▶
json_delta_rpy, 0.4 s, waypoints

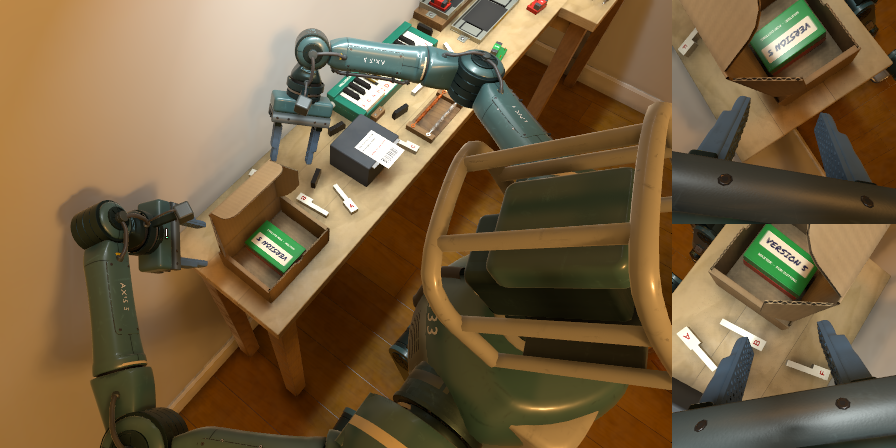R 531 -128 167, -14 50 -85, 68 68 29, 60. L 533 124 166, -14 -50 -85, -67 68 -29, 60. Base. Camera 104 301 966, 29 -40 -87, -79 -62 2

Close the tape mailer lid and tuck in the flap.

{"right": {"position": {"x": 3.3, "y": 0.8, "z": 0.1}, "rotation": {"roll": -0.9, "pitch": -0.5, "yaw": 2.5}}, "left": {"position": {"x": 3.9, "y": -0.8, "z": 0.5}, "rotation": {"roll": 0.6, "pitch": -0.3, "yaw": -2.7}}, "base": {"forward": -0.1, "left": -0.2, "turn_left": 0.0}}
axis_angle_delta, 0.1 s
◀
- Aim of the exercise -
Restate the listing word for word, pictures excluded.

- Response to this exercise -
json_delta_rpy, 0.4 s, waypoints

R 531 -128 167, -14 50 -85, 68 68 29, 60. L 533 124 166, -14 -50 -85, -67 68 -29, 60. Base. Camera 104 301 966, 29 -40 -87, -79 -62 2

Close the tape mailer lid and tuck in the flap.

{"right": {"position": {"x": 3.3, "y": 0.8, "z": 0.1}, "rotation": {"roll": -0.9, "pitch": -0.5, "yaw": 2.5}}, "left": {"position": {"x": 3.9, "y": -0.8, "z": 0.5}, "rotation": {"roll": 0.6, "pitch": -0.3, "yaw": -2.7}}, "base": {"forward": -0.1, "left": -0.2, "turn_left": 0.0}}
axis_angle_delta, 0.1 s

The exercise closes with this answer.